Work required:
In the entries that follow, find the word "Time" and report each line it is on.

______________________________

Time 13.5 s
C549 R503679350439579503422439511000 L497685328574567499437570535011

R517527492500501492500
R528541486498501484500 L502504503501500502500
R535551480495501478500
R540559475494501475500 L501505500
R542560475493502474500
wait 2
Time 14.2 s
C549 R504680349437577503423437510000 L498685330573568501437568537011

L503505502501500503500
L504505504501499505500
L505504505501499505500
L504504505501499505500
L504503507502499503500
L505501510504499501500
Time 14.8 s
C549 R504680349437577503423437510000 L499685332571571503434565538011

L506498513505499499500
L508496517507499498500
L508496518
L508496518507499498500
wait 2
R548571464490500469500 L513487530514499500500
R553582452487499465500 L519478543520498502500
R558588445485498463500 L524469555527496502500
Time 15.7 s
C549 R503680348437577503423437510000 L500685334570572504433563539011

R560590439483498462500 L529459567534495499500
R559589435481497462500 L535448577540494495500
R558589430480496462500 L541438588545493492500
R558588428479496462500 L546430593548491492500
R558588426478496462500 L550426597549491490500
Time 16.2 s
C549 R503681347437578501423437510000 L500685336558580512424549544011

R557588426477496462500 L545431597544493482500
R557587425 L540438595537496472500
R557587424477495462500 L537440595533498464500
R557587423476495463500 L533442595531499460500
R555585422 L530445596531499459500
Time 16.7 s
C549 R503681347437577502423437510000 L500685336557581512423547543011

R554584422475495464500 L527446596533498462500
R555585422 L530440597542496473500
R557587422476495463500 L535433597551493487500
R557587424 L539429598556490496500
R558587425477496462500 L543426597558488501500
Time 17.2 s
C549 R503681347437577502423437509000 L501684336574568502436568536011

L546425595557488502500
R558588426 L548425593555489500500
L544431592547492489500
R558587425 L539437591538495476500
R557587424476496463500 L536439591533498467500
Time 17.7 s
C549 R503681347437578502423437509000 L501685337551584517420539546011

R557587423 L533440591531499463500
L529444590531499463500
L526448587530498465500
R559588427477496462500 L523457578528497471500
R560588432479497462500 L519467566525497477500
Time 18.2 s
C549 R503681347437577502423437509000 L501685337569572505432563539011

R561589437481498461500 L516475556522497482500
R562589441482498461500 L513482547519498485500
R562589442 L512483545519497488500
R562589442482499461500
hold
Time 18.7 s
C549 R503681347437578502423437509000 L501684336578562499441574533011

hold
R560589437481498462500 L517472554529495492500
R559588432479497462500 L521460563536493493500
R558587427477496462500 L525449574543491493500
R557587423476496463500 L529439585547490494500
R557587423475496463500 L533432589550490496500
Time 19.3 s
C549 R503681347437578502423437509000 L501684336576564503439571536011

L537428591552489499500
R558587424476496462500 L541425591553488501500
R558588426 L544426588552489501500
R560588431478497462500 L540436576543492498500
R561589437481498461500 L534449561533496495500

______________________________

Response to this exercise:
Time 13.5 s
Time 14.2 s
Time 14.8 s
Time 15.7 s
Time 16.2 s
Time 16.7 s
Time 17.2 s
Time 17.7 s
Time 18.2 s
Time 18.7 s
Time 19.3 s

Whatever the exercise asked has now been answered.